"Not much. Miss 'Lina will be so lofty. Jes' you listen and hear her call me oncet. 'Ho Loo-loo, come quick,' jes' as if she done nothin' all her life but order a nigger 'round. I knows better. I knows how she done made her own bed, combed her own ha'r, and like enough washed her own rags afore she comed here. Yes, 'Loo-loo is coming,'" and the saucy wench darted off to 'Lina screaming loudly for her.
"Miss Worthington," Adah said, timidly, as 'Lina came near, "Lulu tells me she is going North with you. Why not take me instead of her?"
"You!" and 'Lina's black eyes flashed scornfully. "What in the world could I do with you and that child, and what would people think? Why, I'd rather have Lulu forty times. A negro gives anéclatto one's position which a white servant cannot. By the way, here is Miss Tiffton's square-necked bertha. She's just got home from New York, and says they are all the fashion. You are to cut me a pattern. There's a paper, the Louisville Journal, I guess, but nobody reads it, now Hugh is gone," and with a few more general directions, 'Lina hurried away leaving Adah so hot, so disappointed, that the hot tears fell upon the paper she took in her hand, the paper containing Anna Richards' advertisement, intended solely for the poor girl sitting so lonely and sad at Spring Bank that summer morning.
In spite of the doctor's predictions and consignment of that girl to Georgia, or some warmer place, it had reached her at last.

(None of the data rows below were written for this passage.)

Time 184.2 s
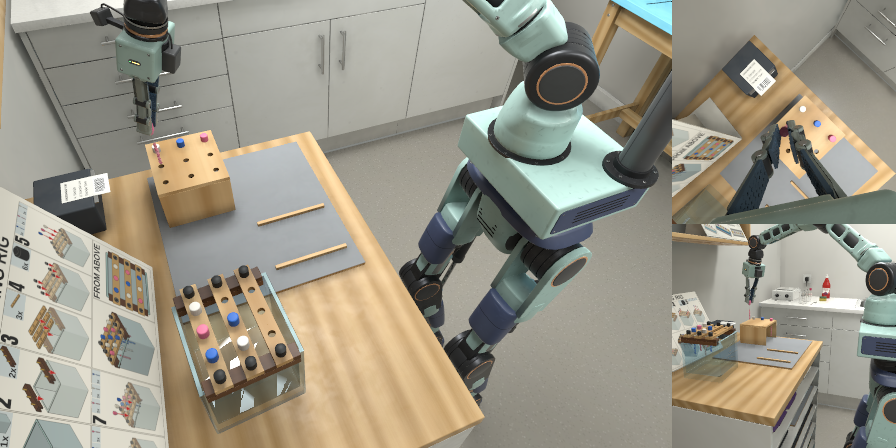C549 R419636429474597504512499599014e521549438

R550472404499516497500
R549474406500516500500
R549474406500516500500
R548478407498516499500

She did not see it at first, so fast her tears fell, but just as her scissors were raised to cut the pattern her eyes fell on the spot headed, "A Curious Advertisement," and suspending her operations for a moment, she read it through, a feeling rising in her heart that it was surely an answer to her own advertisement, sent forth months ago, with tearful prayers that it might be successful.

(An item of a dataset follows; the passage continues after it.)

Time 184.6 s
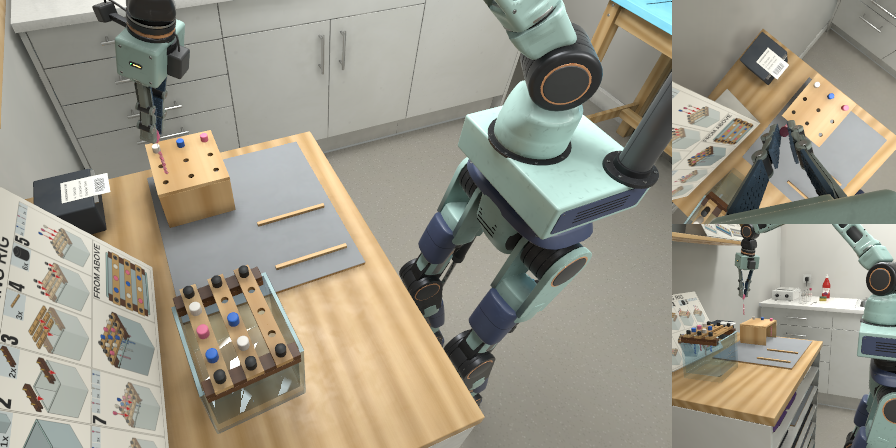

At the table she heard 'Lina say that Claib was going to town that afternoon, and thinking within herself. "If a letter were only ready, he could take it with him," she asked permission to write a few lines. It would not take her long, she said, and she could work the later to make it up.
'Lina did not refuse, and in a few moments Adah penned a note to A.E.R.
"It's an answer to an advertisement for a governess or waiting maid," she said, as 'Lina glanced carelessly at the superscription.
"It will do no harm, or good either, I imagine," was 'Lina'a reply, and placing the letter in her pocket, she was about returning to her mother, when she spied Ellen Tiffton dismounting at the gate.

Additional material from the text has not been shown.